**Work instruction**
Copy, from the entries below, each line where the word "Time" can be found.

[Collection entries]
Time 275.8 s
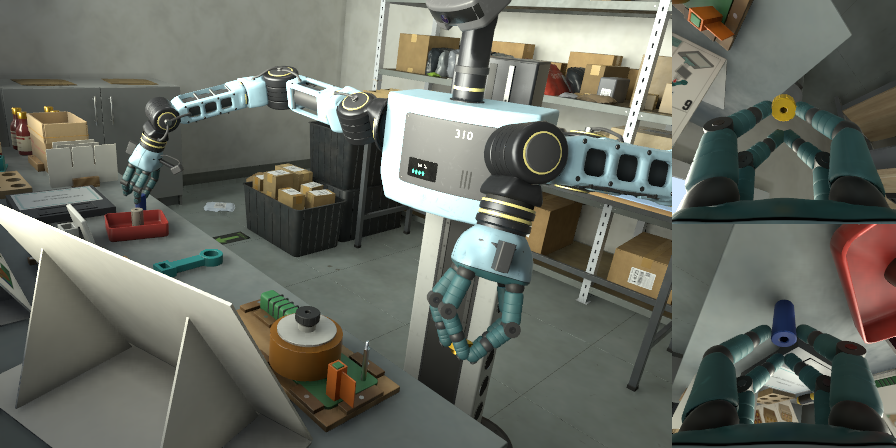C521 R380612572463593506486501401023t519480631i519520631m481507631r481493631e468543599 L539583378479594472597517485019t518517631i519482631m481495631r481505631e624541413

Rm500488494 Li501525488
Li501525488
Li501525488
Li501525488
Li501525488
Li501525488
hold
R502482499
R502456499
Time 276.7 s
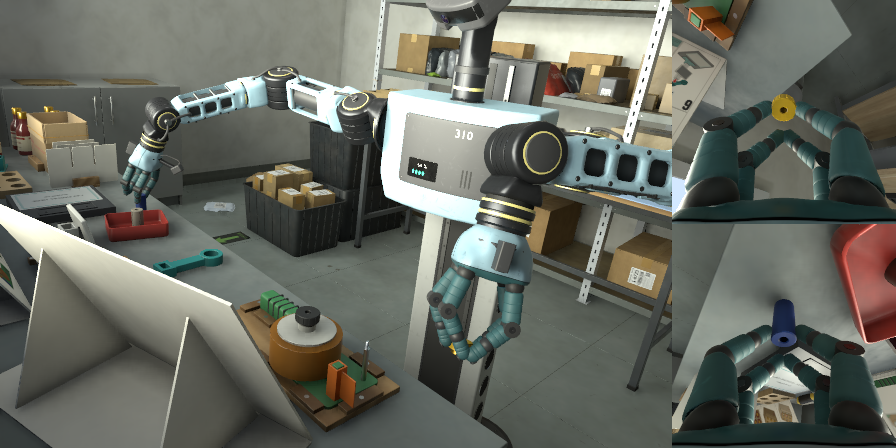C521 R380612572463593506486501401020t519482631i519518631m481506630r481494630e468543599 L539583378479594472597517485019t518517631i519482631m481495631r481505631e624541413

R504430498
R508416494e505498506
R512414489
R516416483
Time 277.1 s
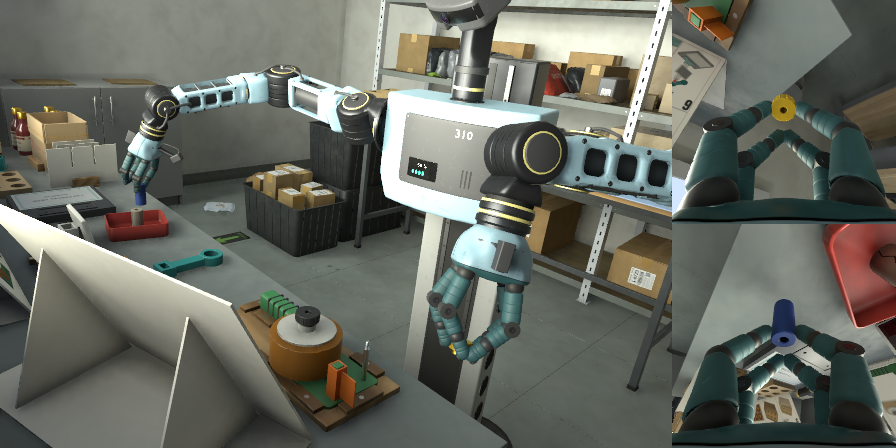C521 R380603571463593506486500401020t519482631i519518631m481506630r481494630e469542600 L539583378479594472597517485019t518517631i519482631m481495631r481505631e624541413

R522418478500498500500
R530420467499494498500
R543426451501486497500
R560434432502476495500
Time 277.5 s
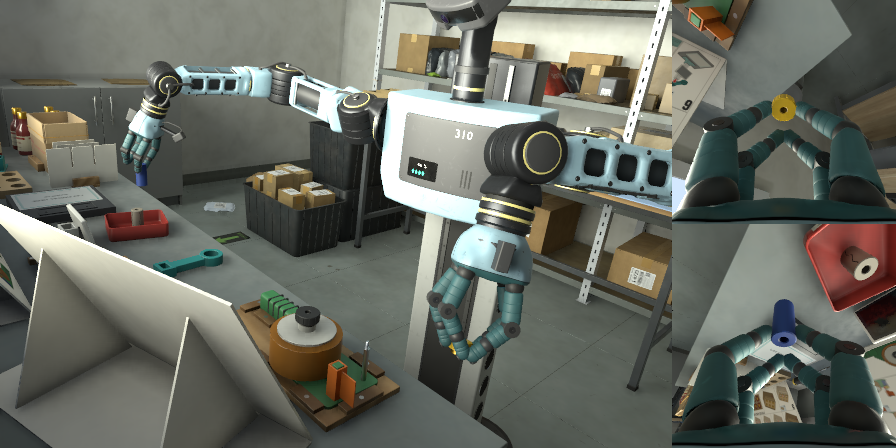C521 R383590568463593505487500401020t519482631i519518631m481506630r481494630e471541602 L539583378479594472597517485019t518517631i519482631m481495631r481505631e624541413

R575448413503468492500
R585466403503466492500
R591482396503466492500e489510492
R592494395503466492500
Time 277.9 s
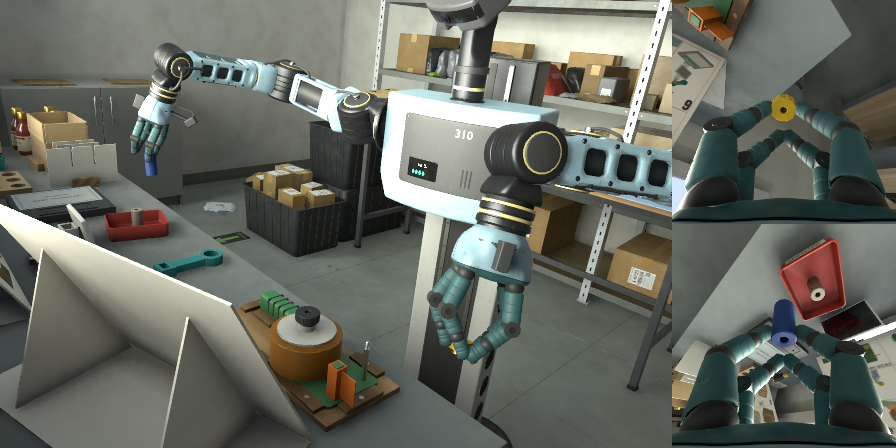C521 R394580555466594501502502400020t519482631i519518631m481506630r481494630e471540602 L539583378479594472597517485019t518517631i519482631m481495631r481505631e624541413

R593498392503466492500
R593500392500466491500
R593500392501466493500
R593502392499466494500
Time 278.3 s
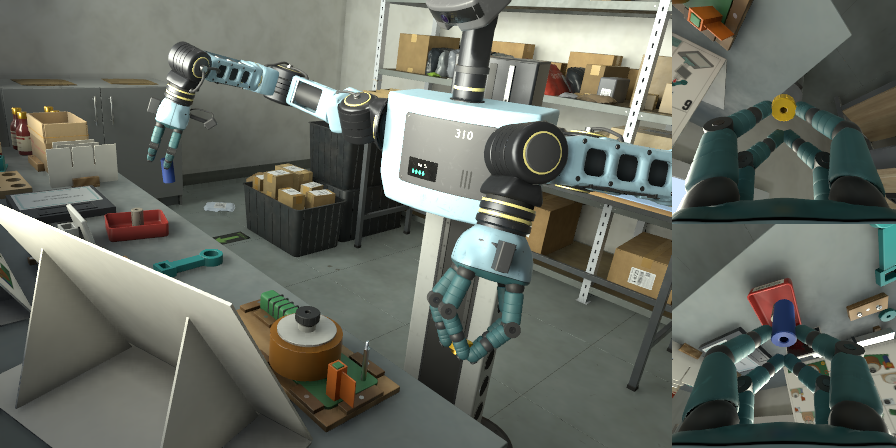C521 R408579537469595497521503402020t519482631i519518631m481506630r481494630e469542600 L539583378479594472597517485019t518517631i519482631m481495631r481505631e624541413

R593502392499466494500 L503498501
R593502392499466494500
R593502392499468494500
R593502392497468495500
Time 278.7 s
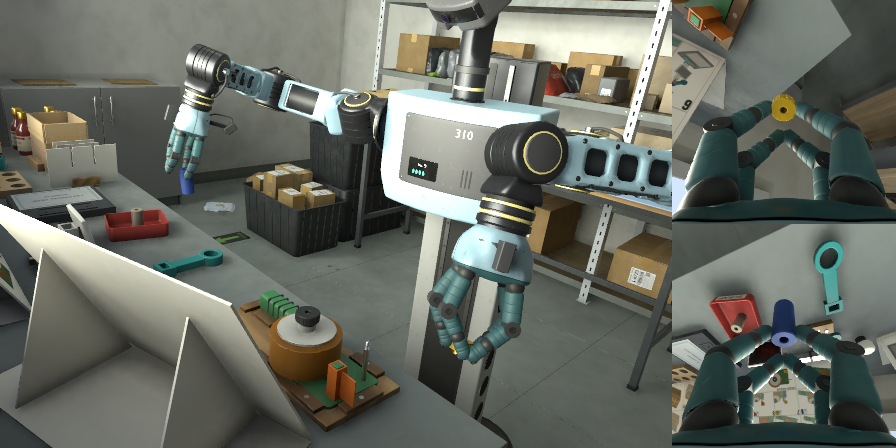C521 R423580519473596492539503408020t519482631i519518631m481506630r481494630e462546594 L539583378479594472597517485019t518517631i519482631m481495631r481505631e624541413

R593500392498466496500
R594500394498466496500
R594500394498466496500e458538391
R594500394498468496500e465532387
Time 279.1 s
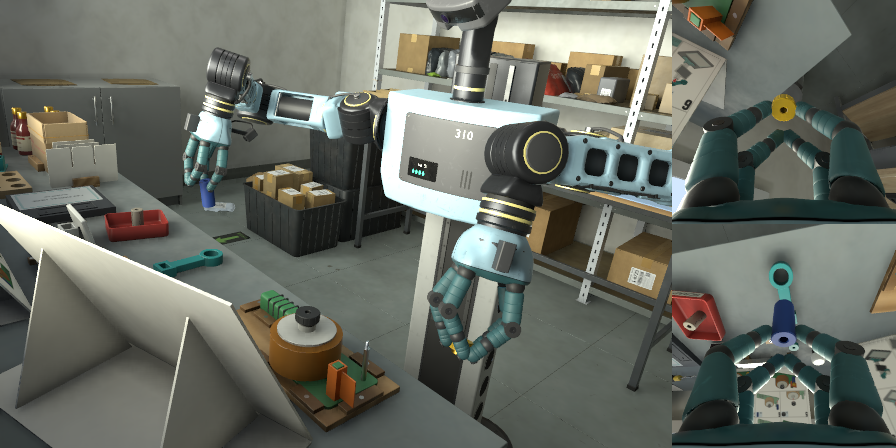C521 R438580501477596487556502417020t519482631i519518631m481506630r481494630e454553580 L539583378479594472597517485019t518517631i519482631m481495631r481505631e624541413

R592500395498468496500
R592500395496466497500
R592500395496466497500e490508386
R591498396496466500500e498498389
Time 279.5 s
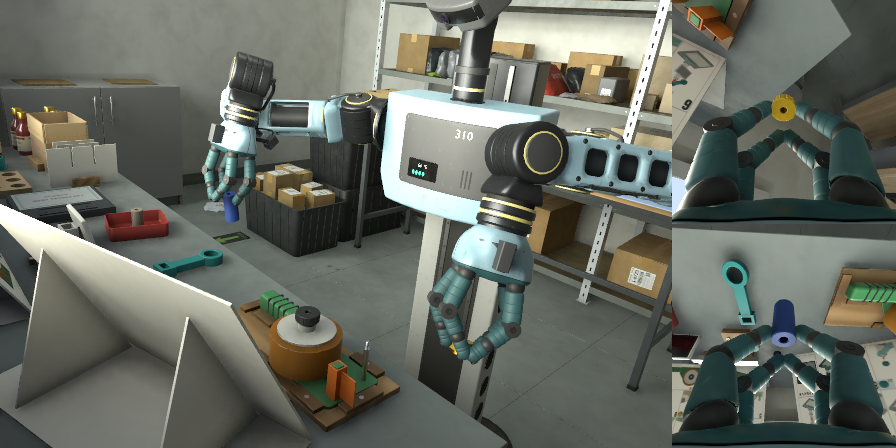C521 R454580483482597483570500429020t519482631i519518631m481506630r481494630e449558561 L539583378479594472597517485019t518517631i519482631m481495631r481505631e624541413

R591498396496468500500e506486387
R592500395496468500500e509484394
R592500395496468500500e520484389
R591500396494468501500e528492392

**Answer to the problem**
Time 275.8 s
Time 276.7 s
Time 277.1 s
Time 277.5 s
Time 277.9 s
Time 278.3 s
Time 278.7 s
Time 279.1 s
Time 279.5 s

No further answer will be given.